「つばっしー先生」こと沢津橋紀洋さん

ミーキャップです! 福岡で暮らす学生さんたちのミカタになってくれる社会人サポーターからのリポートも始めます。その第1号は「つばっしー先生」こと沢津橋紀洋(さわつばし・のりひろ)さんの連載企画です。それでは、どうぞ!

こんにちは。西日本新聞meでコラムを連載させてもらうことになりました沢津橋紀洋です。現在、福岡県糸島市域と今宿以西の福岡市西区、いわゆる伊都エリアを拠点として、小中高生向けの160人ほどが通うプログラミング教室「e-春風塾」を運営しています。コラムでは、特に中高生や大学生に、プログラミングを学ぶ重要性や楽しさを伝えられたらと思っています。よろしくお願いします。

つばっしー先生

世にプログラミング教育を施している事業者はあまたあると思います。私たちの塾でユニークな点は、いわゆる「先端IT人材」「高度IT人材」の輩出を目指し、本格的なコンピューター言語に早くから親しむような教育を提供しています。これまで、一番早いケースで小学3年でJavaScript、小学5年生でC#という言語の学習を始めています。

このような塾を経営している私に対して「理系バリバリの人物なのでしょう?」というイメージを持たれた読者もいらっしゃると思います。ところがどっこい、私は文学部を2回も(早稲田大学と東京大学。大学に2回通いました)卒業した根っからの文系人間です。

3年前に教室を始めるまではプログラミングなど到底できず、塾を開校してから生徒と一緒に学んで成長してきました。学生時代は哲学、社会学が大好き、数学は大の苦手でした。大学では必修だった統計学が全く分からず、先輩にすがりついてどうにか単位を取りました。

大学時代の将来の夢は哲学者になることでした。そんな私が学校を卒業後、プログラミングを始めたのです。なので、文系の大学生で「いまさらプログラミングを学んでも遅いのでは」と感じている人にも、学習の裾野を広げるお手伝いができたらいいな、と思っています。

さて、プログラミングを学習する道は、2通りがあると思っています。一つは先述したような「先端IT人材」と呼ばれる行き方(生き方)で、数理能力、アルゴリズム能力、コーディング能力をゴリゴリに伸ばしていく方法です。機械学習やビッグデータなど、エンジニアの中でも高度とされる分野に携わり、牽引していく人材を目指す方向です。

「エンジニアが将来不足する」という議論に対し、「実は不足しない」という説もあります。
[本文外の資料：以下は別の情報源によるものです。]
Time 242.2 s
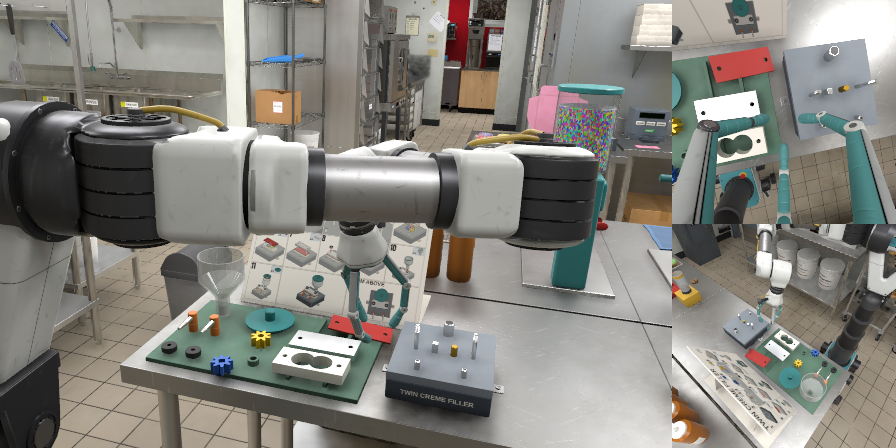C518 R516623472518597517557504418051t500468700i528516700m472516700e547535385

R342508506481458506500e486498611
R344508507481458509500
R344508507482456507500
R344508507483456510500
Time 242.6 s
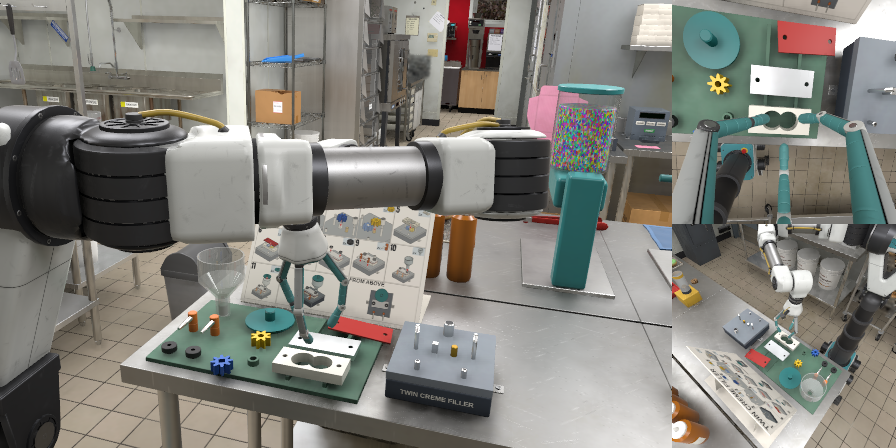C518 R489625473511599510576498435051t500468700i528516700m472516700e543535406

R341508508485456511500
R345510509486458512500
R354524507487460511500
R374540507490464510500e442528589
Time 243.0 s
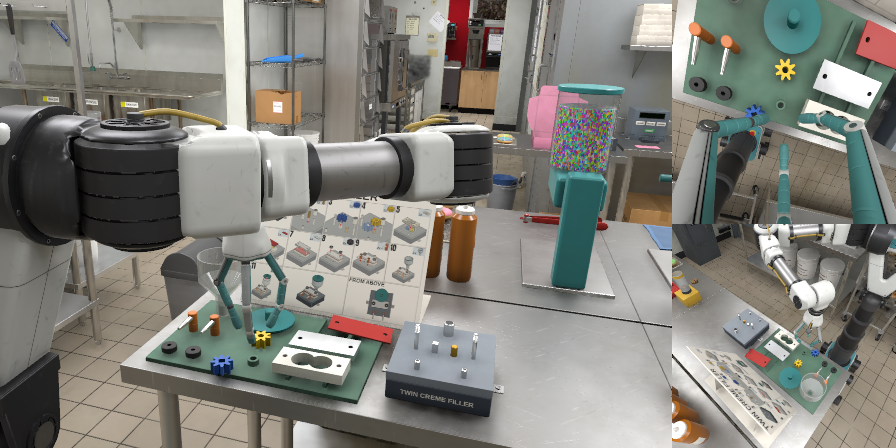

両者はどういう仮説を前提に置くかで結果が変わるので判然としない部分があるのですが、エンジニアの中でも「先端IT人材が不足する」のは確固たる事実であり、そのためにプログラミングの能力の高度化を目指していくことは、個人のキャリアにとっても、また社会的にも価値があることではないかと思います。

一方で、そこまでとがった、突出したプログラミング能力を目指さないエンジニアのあり方もあります。それはもちろん、最近ではITツールが進化し、ノーコード/ローコードと呼ばれるプログラミングを不要とする開発環境が出始めていることも背景にあります。ただ、それ以上に「ITはプログラミングのみにあらず」で、例えば開発のためのリソース(人材、社会・企業システム)の思考や、市場心理・技術への洞察の能力が必要とされているからです。

IT素養はもはやトップ経営者の必須なことの一つにもなりつつあり、これから起きる経営者の世代交代(ITをあまり理解していない世代の引退)を機に、日本の企業社会のさらなるIT化が期待されています。その中で、プログラミングを理解している人材は重宝されるでしょう。

もし読者の方が20代とまだ十分若く、学ぶ意欲に満ちあふれるなら、今からでもプログラミングを学んでみるのもいいかもしれません。

次回以降では、幼い生徒たちがどのようにプログラミングを学んできているかをご紹介します。